Submitted by spiritualquestions t3_10ha8gp in MachineLearning
I am beginning a problem similar to the one bellow for my work.
There is a score 1-4 (1 is bad, 4 is very good) of a persons back sprain recovery. The data we have are back sprain recovery scores recorded after two weeks, 3 months and 6 months, along with information (features) about their behavior like sleep, medications, diet, and exercise.
We want to predict there 2 week, 3 month, and 6 month back sprain recovery scores based on their initial behavior inputs. For example, given a user sleeps 8 hours a day, consumes x amount of sugar, does physical therapy 4 days a week, and takes x medication, what will there recovery scores be at 2 weeks, 3 months and 6 months?
The training data would look like:
​
Sleep Average | Medication | Days of Physical Therapy | Diet | Week 2 recovery score | Month 3 recovery score | Month 6 recovery score |
---|---|---|---|---|---|---|
9 hours per night | Advil | 4 days/ week | Healthy | 2 | 3 | 4 |
5 hours per night | None | 0 days/week | Unhealthy | 1 | 2 | 2 |
​
I want a model (or multiple models) to predict 3 values which is the 2 week, 3 month, and 6 month scores. I am not familiar with time series, but it seems like the data may be too sparse.

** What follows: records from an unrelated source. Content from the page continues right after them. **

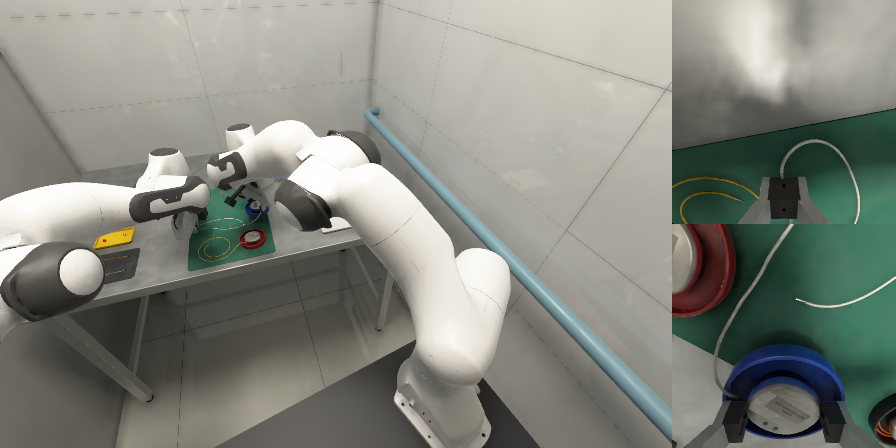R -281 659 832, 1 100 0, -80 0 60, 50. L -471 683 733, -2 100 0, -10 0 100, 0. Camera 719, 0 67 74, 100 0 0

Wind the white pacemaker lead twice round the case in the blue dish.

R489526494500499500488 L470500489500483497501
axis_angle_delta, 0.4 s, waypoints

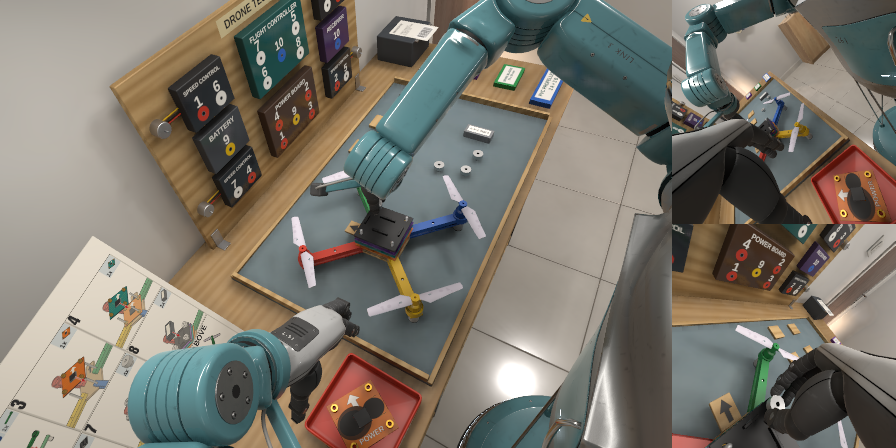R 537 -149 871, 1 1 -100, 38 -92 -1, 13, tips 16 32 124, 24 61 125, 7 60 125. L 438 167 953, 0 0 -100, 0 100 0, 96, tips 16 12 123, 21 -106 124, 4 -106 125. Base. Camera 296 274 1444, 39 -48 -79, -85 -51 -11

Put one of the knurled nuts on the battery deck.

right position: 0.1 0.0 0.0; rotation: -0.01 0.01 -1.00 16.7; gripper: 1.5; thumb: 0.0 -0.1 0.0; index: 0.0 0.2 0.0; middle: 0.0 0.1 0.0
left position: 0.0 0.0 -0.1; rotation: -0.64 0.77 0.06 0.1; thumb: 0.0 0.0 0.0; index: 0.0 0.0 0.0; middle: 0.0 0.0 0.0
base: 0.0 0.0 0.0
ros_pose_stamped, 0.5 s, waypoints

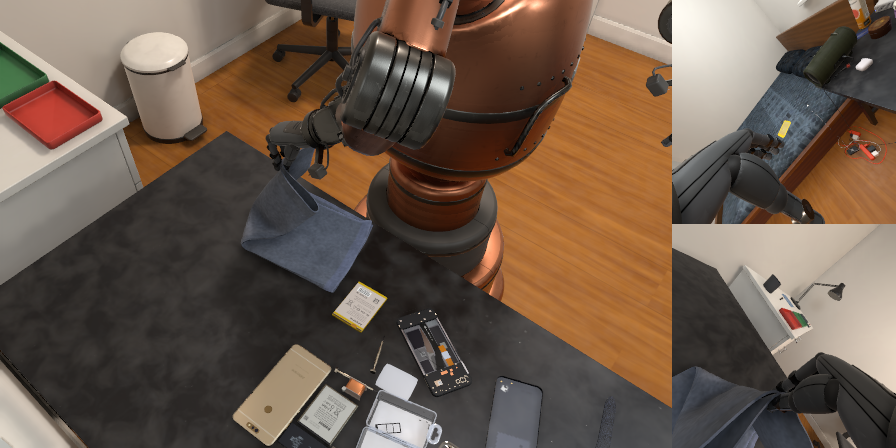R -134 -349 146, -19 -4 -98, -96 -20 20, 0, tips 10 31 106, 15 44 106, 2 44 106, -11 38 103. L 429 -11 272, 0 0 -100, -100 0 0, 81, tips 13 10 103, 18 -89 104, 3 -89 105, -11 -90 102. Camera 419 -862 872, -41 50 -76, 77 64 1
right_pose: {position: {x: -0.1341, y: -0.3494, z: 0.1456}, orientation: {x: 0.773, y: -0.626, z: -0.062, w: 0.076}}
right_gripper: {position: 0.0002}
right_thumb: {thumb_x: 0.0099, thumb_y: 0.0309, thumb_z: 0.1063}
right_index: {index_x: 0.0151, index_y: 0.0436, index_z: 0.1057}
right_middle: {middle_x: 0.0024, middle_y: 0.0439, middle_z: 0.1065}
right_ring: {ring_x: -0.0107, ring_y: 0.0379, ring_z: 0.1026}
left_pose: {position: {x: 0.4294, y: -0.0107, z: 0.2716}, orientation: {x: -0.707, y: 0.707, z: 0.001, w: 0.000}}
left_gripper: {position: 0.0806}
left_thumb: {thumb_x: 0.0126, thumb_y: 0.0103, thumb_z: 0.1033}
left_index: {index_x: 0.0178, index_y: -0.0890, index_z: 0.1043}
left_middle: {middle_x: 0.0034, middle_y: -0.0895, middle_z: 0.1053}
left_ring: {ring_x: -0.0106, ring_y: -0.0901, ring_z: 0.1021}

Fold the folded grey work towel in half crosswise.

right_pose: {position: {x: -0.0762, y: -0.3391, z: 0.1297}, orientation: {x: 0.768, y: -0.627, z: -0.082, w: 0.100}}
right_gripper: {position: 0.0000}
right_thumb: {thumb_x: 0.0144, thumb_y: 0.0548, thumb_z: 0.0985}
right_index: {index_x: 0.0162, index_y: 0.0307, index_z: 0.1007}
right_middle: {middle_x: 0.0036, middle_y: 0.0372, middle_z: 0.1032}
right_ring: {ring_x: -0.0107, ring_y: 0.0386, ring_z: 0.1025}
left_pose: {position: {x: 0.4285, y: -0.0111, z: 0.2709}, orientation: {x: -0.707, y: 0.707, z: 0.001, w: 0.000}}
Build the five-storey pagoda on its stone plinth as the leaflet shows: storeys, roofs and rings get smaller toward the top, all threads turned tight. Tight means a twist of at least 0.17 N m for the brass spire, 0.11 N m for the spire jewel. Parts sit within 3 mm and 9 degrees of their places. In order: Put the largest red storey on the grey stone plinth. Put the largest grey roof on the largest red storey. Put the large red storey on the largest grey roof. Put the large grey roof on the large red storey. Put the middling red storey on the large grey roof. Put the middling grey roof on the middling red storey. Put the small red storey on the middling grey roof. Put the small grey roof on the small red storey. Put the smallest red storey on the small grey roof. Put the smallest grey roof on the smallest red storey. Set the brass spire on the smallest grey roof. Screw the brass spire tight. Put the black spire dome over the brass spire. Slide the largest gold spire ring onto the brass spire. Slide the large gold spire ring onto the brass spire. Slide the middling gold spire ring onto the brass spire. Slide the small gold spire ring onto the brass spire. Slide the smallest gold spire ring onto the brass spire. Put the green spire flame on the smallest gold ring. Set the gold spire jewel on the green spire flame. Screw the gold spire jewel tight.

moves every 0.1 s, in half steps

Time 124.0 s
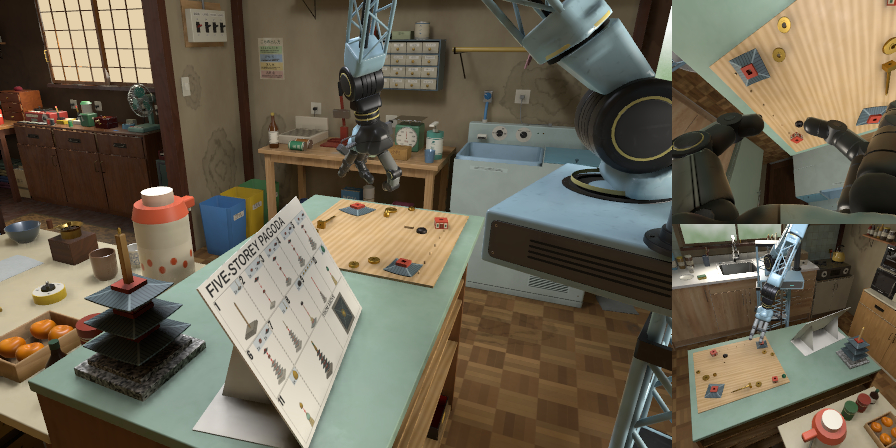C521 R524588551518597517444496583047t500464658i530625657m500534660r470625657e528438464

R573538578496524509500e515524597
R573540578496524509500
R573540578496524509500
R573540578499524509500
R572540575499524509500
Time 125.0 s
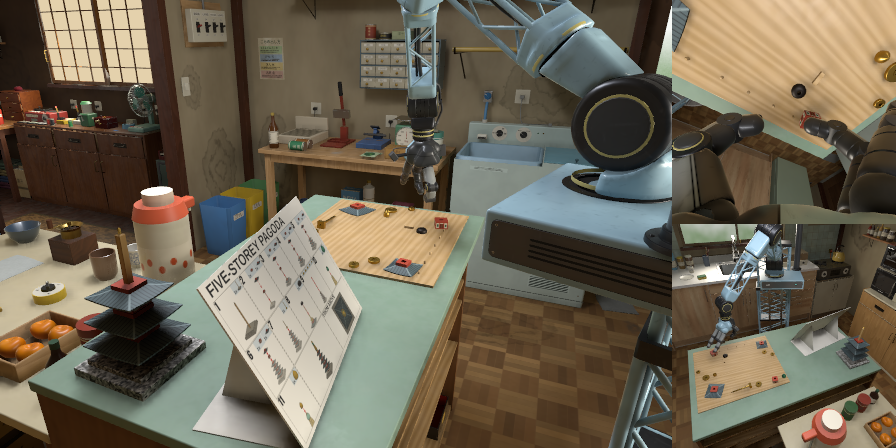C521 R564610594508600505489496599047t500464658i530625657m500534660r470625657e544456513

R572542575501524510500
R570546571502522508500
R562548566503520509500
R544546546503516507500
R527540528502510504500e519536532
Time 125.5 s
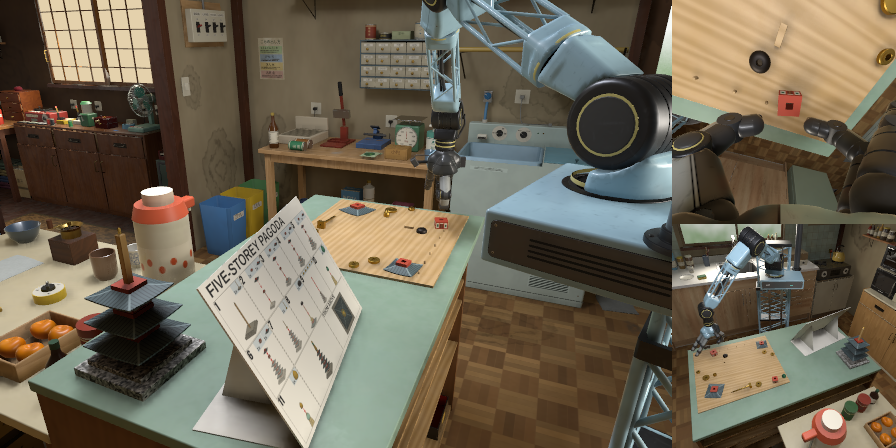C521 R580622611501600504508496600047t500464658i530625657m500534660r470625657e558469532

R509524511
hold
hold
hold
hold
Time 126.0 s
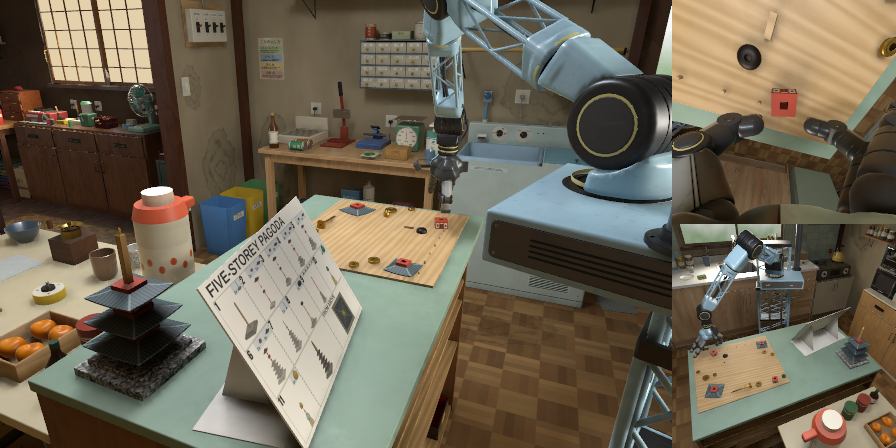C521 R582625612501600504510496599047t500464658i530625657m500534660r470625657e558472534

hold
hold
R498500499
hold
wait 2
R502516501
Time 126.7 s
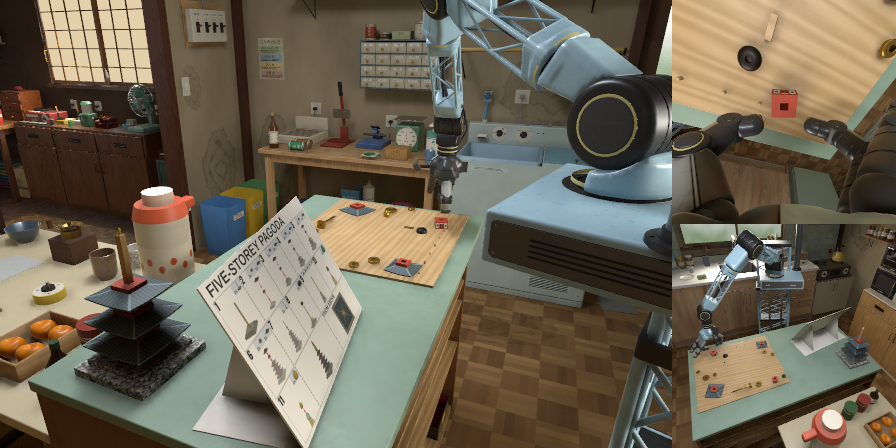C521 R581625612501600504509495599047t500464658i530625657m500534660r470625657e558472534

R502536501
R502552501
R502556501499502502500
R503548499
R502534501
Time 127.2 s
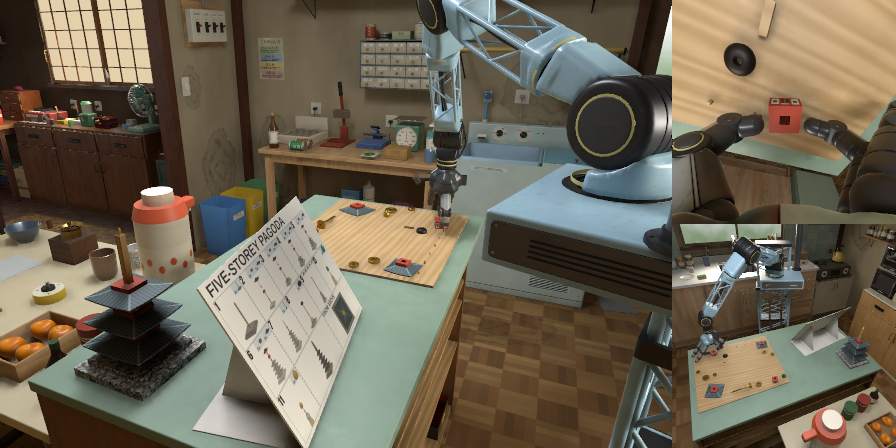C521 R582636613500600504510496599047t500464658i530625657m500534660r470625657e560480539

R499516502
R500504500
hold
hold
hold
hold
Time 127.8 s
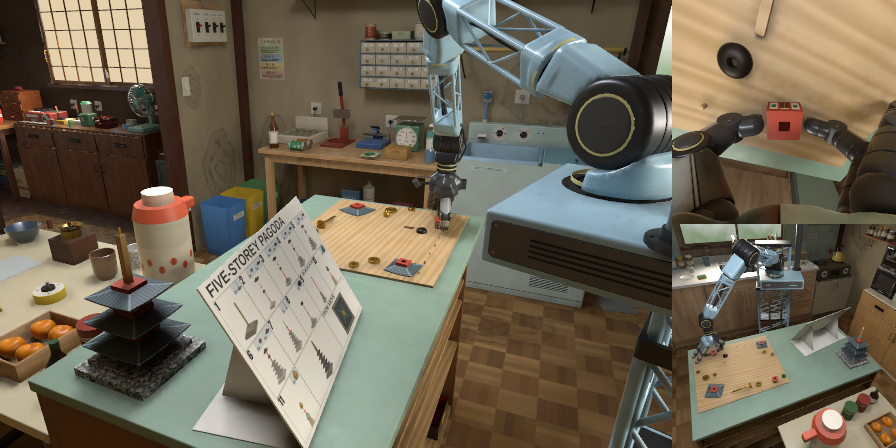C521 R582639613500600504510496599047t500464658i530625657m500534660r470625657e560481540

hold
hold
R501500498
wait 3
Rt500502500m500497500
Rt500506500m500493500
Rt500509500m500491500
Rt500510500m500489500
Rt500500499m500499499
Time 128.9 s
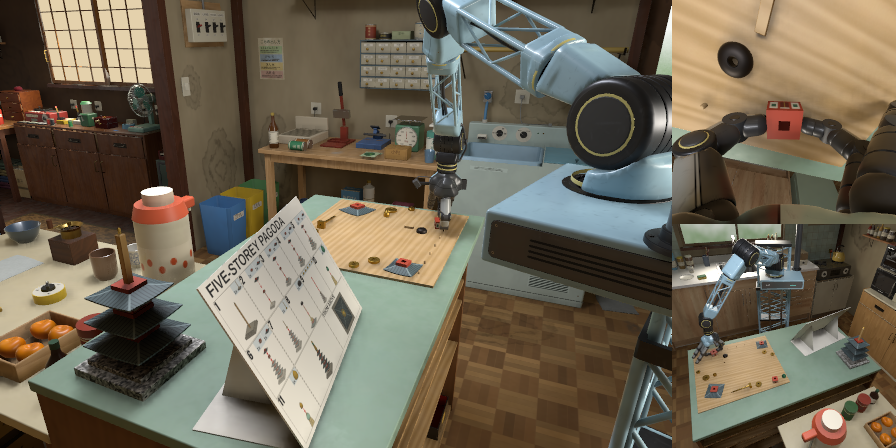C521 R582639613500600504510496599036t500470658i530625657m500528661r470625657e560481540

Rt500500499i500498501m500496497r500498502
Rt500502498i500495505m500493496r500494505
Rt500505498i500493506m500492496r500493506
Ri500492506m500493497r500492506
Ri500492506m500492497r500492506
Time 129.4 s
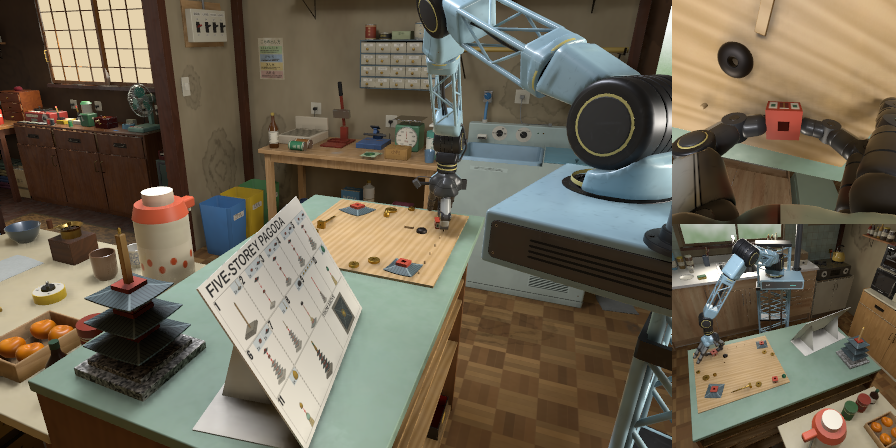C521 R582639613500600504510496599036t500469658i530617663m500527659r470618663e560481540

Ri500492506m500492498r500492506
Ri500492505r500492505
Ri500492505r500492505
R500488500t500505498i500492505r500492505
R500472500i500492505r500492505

Should I be using time series here, or should I create 3 classification models?
suflaj t1_j57ce83 wrote
This looks like something for XGBoost. In that case you're looking at the
XGBRegressor
class.Your X are the first 4 features, your Y are the 3 outputs. You will need to convert the medication to a one-hot vector representation, and the diet will presumably be enumerated into whole numbers sorted by healthiness.